Amazon documentary peels back the curtain on Michigan football

4/16/2018
BY KYLE ROWLAND
BLADE SPORTS WRITER
A new Amazon documentary follows Michigan football from the highs of the team's opening win vs. Florida to the end of an 8-5 season.
A new Amazon documentary follows Michigan football from the highs of the team's opening win vs. Florida to the end of an 8-5 season.

ANN ARBOR — The 2017 Michigan football season is not a collection of 13 games that will be recalled with enthusiasm decades from now.

There were no marquee moments — the Wolverines lost to Ohio State and Michigan State — and the 8-5 record, which included three consecutive losses to end the season, didn’t exactly leave those wearing maize and blue feeling warm and fuzzy.

But in All or Nothing: The Michigan Wolverines, an expansive eight-part, five-hour and 35-minute documentary chronicling the season, the essence of college athletics is captured — highs, lows, and real life all intertwined.

“People don't really look at us as kids,” junior offensive lineman Jon Runyan, Jr., said this spring. “It'll probably humanize us a little bit more, not just players on the field that fans love to scream at when we mess up. We’re growing and developing into young men.”

A victory against Florida in the season opener represented the high water mark for Michigan, but each win brought celebrations. The losses were detailed by learning moments, and injuries to Wilton Speight, Tarik Black, and Brandon Peters highlighted the fragile nature of football.

Perhaps most important was Karan Higdon’s relationship with his 3-year-old daughter and Rashan Gary’s emotional dinner conversation with his mother regarding his father, illustrating that these are not just college kids putting on a show for 100,000 fans each week. They’re human beings who have the same life experiences as all of us.

“If you don’t show interest in that you want to talk to me, then why should I care?” Gary says, tears rolling down his cheeks while talking to his mother about the frayed relationship with his father. “You, in my mind, passed his position, and nothing’s going to change that.”

The University of Michigan had total editing control over the project, which was produced by The Montag Group and distributed by Amazon, allowing for snippets of public relations spin. But a bulk of the footage is brutal honesty.

Viewers see in great detail the challenges Jim Harbaugh faced with a slew of quarterback injuries and underwhelming play. They witness Tim Drevno and Pep Hamilton struggle to turn the offensive line and offense as a whole into a cohesive unit. Of course, Don Brown plays a starring role with his trademark intensity, which rubs off on a defense that plays with vigor.

“They got nothin’, and we don’t have any turnovers!” Brown said, or screamed, during a halftime speech against Florida. “Let’s go take this [freaking] thing into our own hands! We don’t need any help! It’s right there! When you have a chance, get the [freaking] ball out!”
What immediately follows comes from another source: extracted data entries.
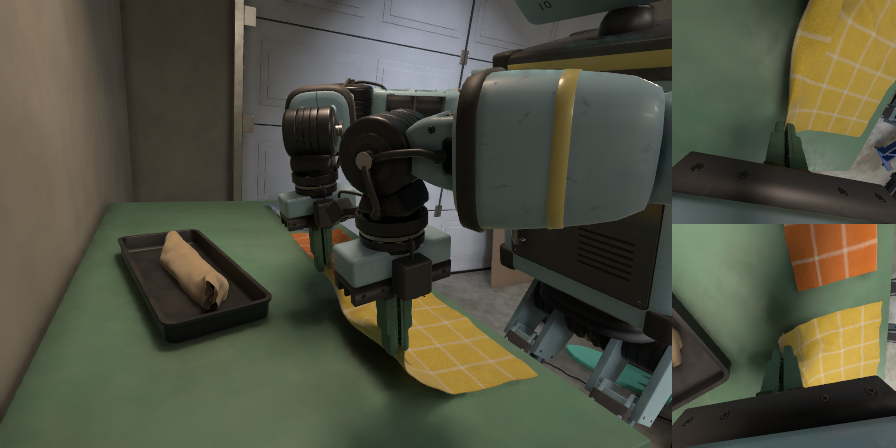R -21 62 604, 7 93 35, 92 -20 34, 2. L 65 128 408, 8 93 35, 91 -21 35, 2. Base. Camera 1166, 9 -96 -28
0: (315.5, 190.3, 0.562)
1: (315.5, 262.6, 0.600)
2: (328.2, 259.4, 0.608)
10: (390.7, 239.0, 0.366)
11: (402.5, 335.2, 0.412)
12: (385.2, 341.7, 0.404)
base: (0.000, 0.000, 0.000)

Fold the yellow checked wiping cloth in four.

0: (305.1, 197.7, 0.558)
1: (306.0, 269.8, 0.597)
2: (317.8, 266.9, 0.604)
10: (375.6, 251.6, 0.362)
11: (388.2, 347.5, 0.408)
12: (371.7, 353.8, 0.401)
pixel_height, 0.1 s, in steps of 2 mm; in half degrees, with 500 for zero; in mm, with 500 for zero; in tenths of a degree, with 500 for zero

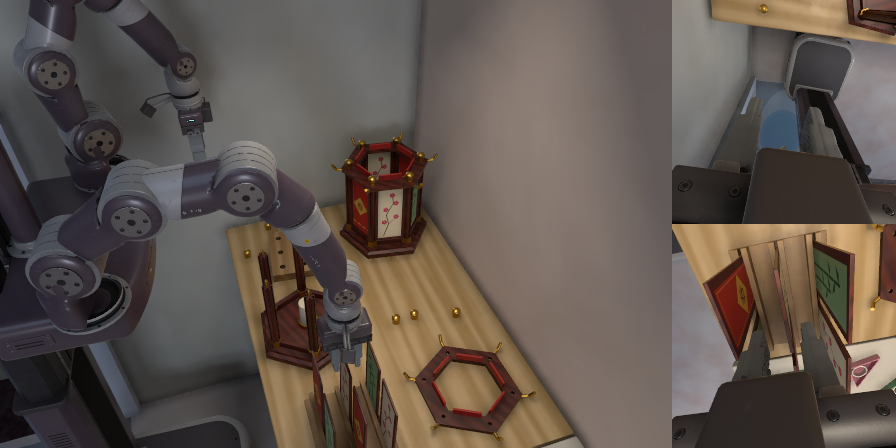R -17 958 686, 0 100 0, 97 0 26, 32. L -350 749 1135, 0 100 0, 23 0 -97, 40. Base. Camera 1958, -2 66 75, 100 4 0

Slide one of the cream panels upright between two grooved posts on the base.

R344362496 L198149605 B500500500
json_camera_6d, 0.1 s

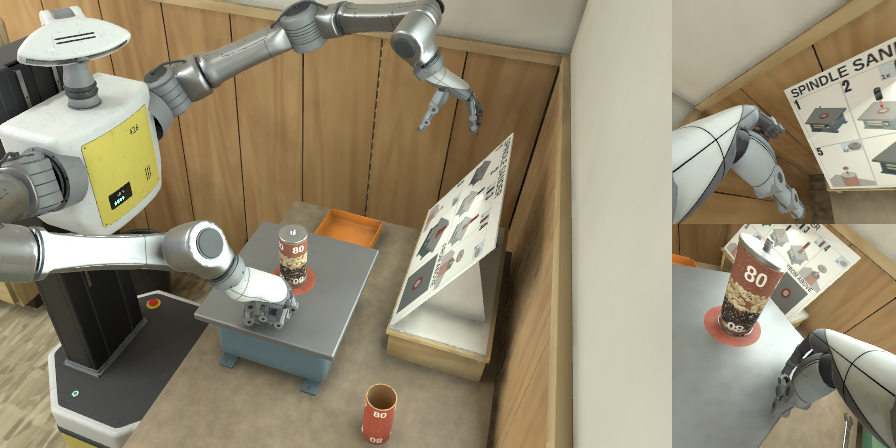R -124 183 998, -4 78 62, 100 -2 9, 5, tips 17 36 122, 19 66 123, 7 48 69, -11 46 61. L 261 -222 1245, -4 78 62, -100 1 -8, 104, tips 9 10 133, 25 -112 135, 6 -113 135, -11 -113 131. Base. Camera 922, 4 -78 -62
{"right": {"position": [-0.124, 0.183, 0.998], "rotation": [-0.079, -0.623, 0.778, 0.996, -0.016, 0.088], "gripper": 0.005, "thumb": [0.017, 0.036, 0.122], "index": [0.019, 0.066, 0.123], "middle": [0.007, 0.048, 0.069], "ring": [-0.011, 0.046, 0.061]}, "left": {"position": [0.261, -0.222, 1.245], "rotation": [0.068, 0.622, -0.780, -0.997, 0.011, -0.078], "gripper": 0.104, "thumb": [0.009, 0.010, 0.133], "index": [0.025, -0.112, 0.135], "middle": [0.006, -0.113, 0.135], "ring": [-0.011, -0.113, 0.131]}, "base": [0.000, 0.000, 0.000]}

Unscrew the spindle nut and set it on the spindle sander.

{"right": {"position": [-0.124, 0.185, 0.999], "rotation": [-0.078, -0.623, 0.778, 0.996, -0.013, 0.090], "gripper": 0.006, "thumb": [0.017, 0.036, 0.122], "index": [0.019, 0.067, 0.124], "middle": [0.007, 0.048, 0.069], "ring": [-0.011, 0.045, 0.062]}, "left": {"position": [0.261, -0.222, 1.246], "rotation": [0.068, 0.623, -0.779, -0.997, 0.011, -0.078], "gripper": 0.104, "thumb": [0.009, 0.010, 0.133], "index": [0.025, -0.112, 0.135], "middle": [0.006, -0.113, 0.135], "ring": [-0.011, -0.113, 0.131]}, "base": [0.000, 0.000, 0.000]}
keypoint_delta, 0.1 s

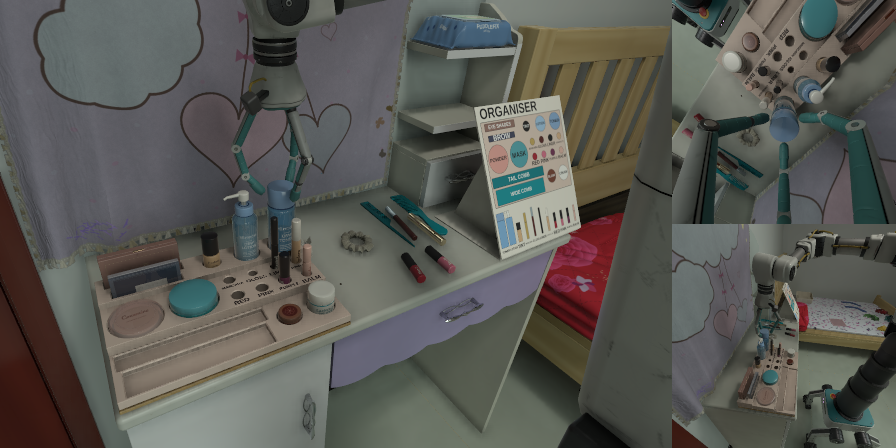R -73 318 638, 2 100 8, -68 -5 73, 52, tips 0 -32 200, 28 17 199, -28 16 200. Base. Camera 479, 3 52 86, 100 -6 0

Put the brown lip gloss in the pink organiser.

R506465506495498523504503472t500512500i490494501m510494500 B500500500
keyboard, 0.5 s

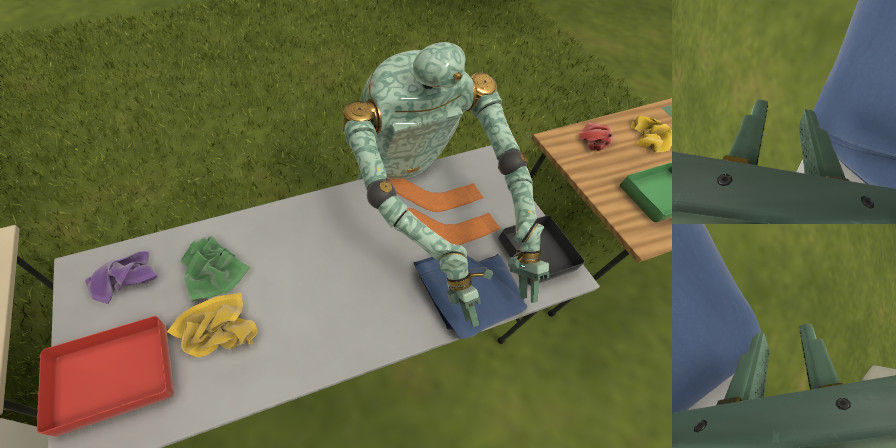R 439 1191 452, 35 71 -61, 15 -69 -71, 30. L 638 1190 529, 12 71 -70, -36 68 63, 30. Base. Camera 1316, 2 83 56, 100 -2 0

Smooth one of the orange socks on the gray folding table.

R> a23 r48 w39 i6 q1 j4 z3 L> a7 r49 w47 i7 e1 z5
The documentary also captures the personalities of coaches and players. From springtime at the Vatican to a dreary New Year’s Day in Tampa, the series peels back the curtain and allows outsiders a sneak peek inside the program, offering up compelling images and soundbites.

“Hey, I believe in you guys. Let's go win this game,” quarterback John O’Korn says in the huddle as Michigan trails Ohio State 24-20 late in the fourth quarter.

When O’Korn throws a game-clinching interception, Hamilton, in the coaches booth, is heard saying, “No, John! No, John! No!”

During the month of August, Harbaugh repeatedly told reporters a decision about the quarterback position had not been made. It felt disingenuous at the time. After all, Speight was a returning starter who guided UM to 10 wins the previous season. But the early episodes are proof Harbaugh, Drevno, and Hamilton were indeed grappling with the decision.

Speight, meanwhile, appears as someone who cannot shake criticism from the media. Multiple scenes show the quarterback, who announced his transfer to UCLA last week, complaining about the perception of himself and the offense as it stumbled to reach the end zone in September.

A mystery during the season was who’s the play caller? If you’re to believe the Amazon footage, Hamilton had a firm grip on the offense, with Drevno supplying counsel.

Drevno is now gone, as are the cameras. Michigan will play 2018 without Amazon’s bright lights, but the team still will be under the microscope — no one more so than Harbaugh thanks to a mundane offense resulting in too few wins.

“We gotta get ‘em coached up,” Harbaugh says in his Schembechler Hall office. “That’s our job to do.”